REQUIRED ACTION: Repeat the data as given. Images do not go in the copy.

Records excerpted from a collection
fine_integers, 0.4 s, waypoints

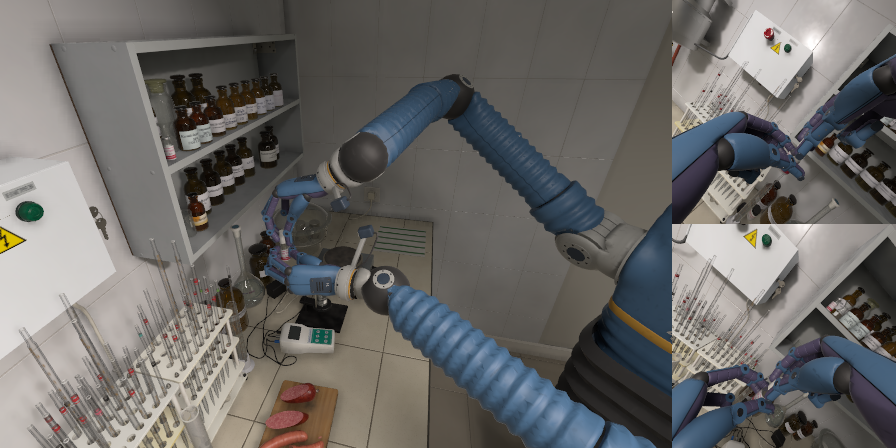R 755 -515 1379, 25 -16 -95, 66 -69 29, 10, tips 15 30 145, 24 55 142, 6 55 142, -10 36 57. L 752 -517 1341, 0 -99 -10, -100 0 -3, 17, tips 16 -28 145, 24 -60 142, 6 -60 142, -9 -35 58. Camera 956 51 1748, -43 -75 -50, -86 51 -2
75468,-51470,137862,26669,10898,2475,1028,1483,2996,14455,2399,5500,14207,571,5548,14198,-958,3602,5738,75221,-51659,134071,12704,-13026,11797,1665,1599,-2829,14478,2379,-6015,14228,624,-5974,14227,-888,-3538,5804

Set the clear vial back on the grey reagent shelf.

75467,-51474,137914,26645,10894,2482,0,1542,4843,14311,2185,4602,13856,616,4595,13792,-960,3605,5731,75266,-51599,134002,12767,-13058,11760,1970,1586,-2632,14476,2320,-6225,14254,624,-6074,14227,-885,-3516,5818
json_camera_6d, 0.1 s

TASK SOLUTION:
fine_integers, 0.4 s, waypoints

R 755 -515 1379, 25 -16 -95, 66 -69 29, 10, tips 15 30 145, 24 55 142, 6 55 142, -10 36 57. L 752 -517 1341, 0 -99 -10, -100 0 -3, 17, tips 16 -28 145, 24 -60 142, 6 -60 142, -9 -35 58. Camera 956 51 1748, -43 -75 -50, -86 51 -2
75468,-51470,137862,26669,10898,2475,1028,1483,2996,14455,2399,5500,14207,571,5548,14198,-958,3602,5738,75221,-51659,134071,12704,-13026,11797,1665,1599,-2829,14478,2379,-6015,14228,624,-5974,14227,-888,-3538,5804

Set the clear vial back on the grey reagent shelf.

75467,-51474,137914,26645,10894,2482,0,1542,4843,14311,2185,4602,13856,616,4595,13792,-960,3605,5731,75266,-51599,134002,12767,-13058,11760,1970,1586,-2632,14476,2320,-6225,14254,624,-6074,14227,-885,-3516,5818
json_camera_6d, 0.1 s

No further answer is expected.